But even at a lower level, the topic of biodiversity doesn’t seem to be very high on the agenda. In its new Common Agricultural Policy, the EU has issued few new regulations to preserve biodiversity. As Trapp explains, “It would be important to at least eliminate the incentives detrimental to biodiversity.” Farmers in particular need to be empowered not to always choose the cheapest option, so that they can produce products that don’t destroy nature yet remain affordable. Today’s economic pressures result in monocultural farming that diminishes diversity.

Similar mechanisms should also apply to consumers, who must often pay more for environmentally friendly products than for the alternatives. But many people aren’t even aware of the impact that the disappearance of just one species could have on an entire range of products. In 2018, a discounter in Hanover, Germany, tried to draw attention to the issue with an unusual action, whereby the employees removed all the products that would no longer exist without bees: fruits, coffee, ready-made products, frozen food. All at once, the shelves were fairly empty.

“You can’t just dump all the responsibility regarding this issue on consumers.”

Magdalene Trapp, biodiversity officer at NABU

Still, as Trapp explains, “You can’t just dump all the responsibility regarding this issue on consumers.” Nonetheless, consumers could rely on certifications to ensure they aren’t buying products produced at the expense of biodiversity. “Ultimately, education is key because many people don’t realize how many products contribute to the loss of biodiversity through their supply chains.”

Many companies have recognized this. The retailer Otto Group in Germany, for instance, takes a very close look at how its wood furniture is produced. The company’s buyers are obliged to ensure that they don’t purchase any endangered types of woods or products resulting from over-exploitation when sourcing wood. The office supplies manufacturer Faber-Castell also monitors where the wood for its pencils comes from and purchases only from certified cultivators.

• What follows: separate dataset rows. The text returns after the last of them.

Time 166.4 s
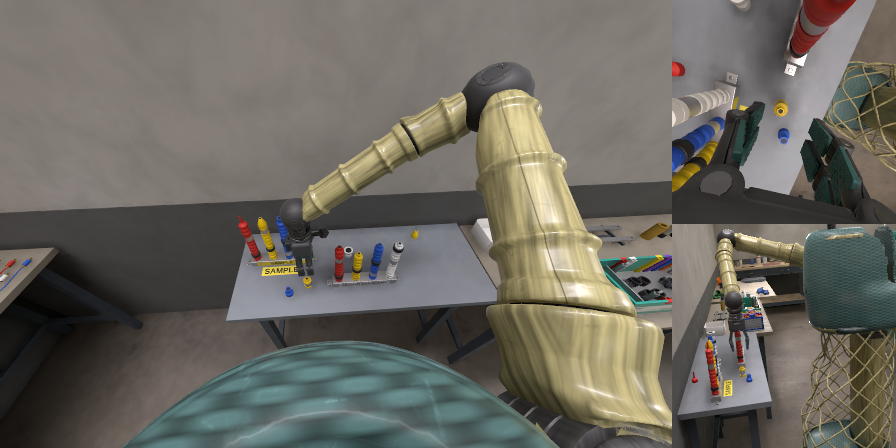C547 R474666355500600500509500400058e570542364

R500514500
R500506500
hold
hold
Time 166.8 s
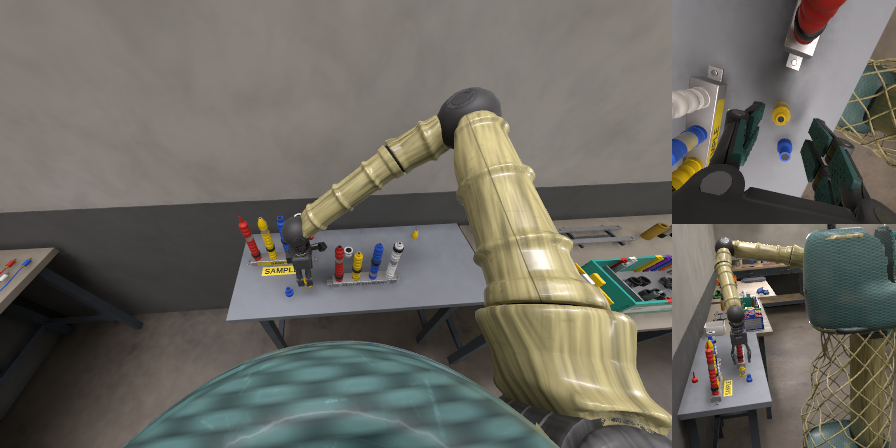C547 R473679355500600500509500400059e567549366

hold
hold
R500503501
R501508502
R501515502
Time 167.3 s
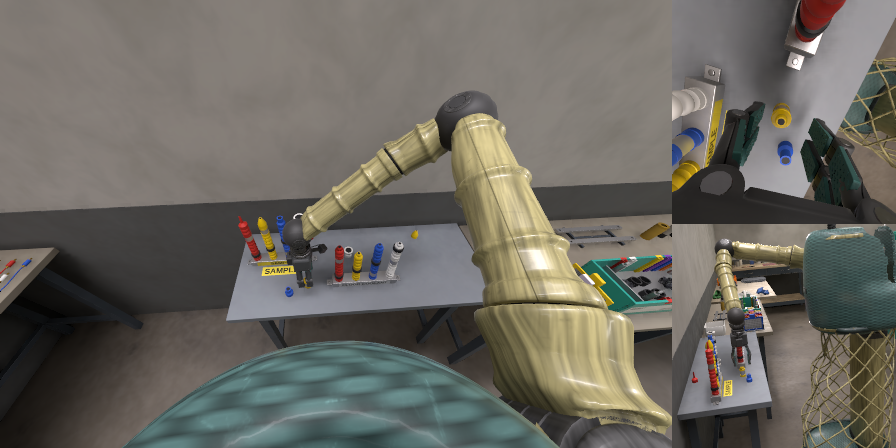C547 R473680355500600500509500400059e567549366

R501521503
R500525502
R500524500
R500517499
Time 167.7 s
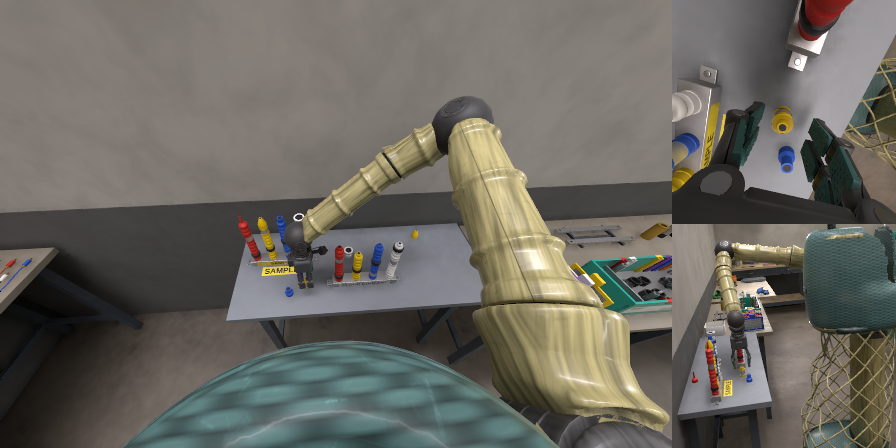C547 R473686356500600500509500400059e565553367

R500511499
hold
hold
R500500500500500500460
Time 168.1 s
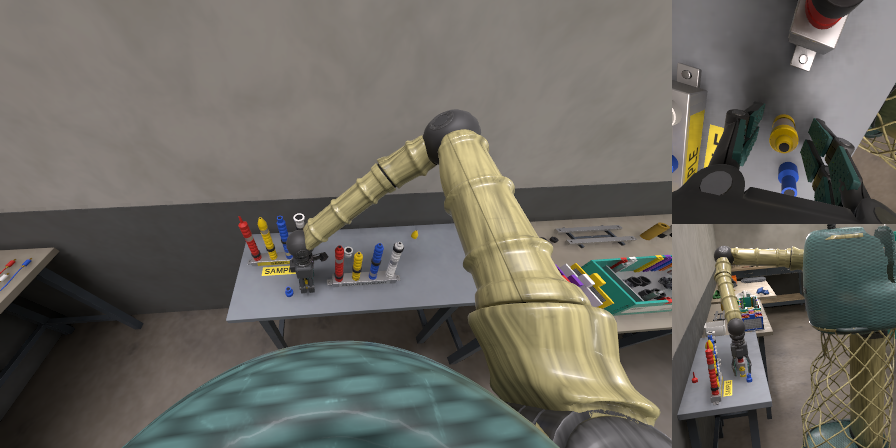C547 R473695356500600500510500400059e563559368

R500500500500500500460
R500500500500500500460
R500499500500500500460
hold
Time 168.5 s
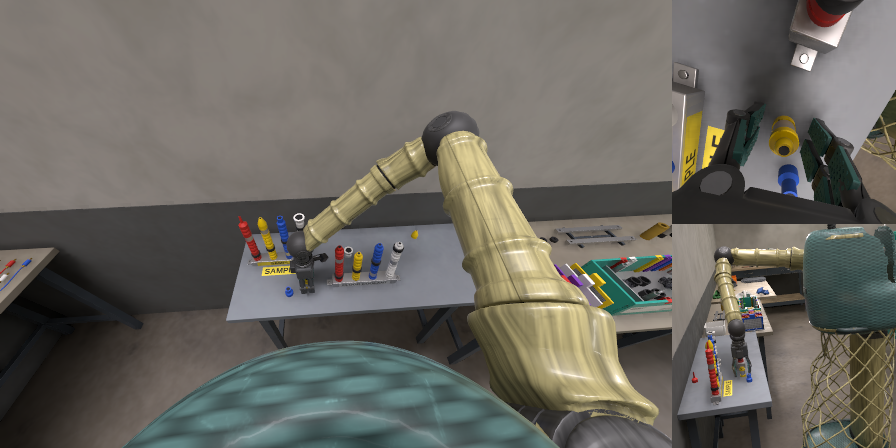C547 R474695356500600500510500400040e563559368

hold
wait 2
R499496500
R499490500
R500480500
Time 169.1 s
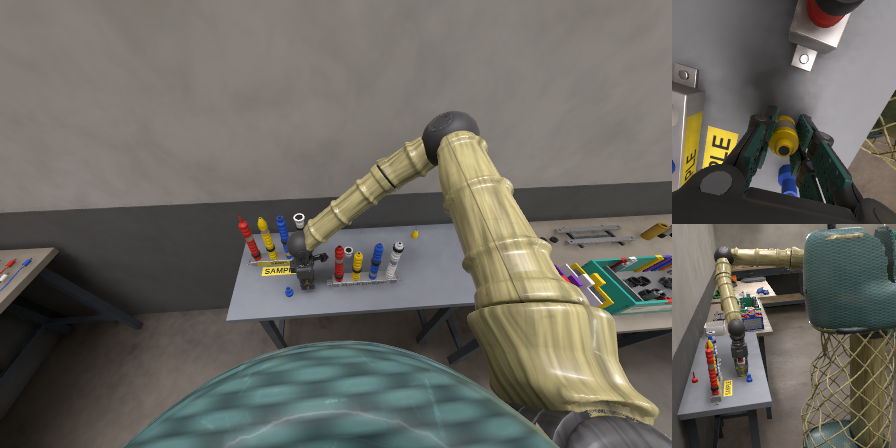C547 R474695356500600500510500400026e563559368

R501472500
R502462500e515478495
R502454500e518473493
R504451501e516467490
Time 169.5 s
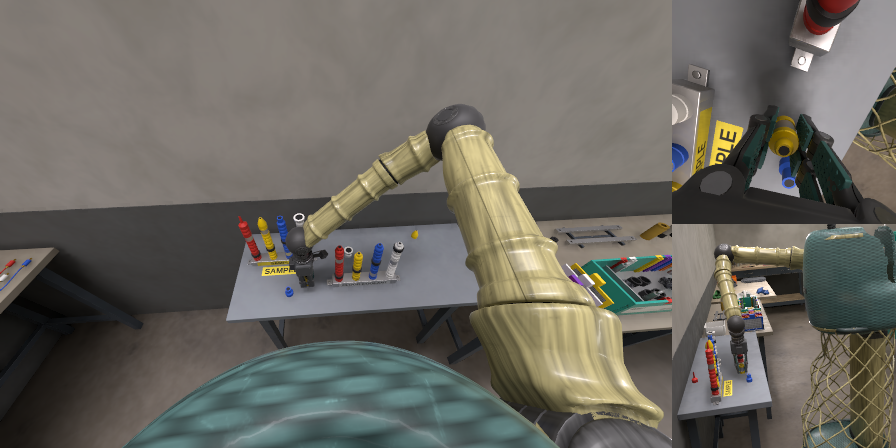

Biodiversity management doesn’t have to come at the expense of profitability. On the contrary, HeidelbergCement, for instance, actively manages the biodiversity in the areas surrounding their active quarries. This saves the company money over the long run when the environment around decommissioned quarries must be recultivated. For some companies, targeted measures promoting biodiversity can even reduce risks for their own supply chains. Confectionary producer Mars, for example, is committed to ensuring that other trees and a wide variety of other vegetation grow on its cocoa plantations. The reason: cocoa trees need the shade of larger trees. In this way the company secures the supply of the raw materials it needs by protecting other species.

In addition, this can also improve a company’s image, although the results can be difficult to measure. Ideally, companies can link their biodiversity campaigns to their own brand. One example is the detergent manufacturer Werner & Mertz. Its most well-known brand, Frosch—frog, in German—supports campaigns to renature river floodplains across Europe, which has the effect of strengthening local flora and fauna populations. Including, of course, their mascot, the frog.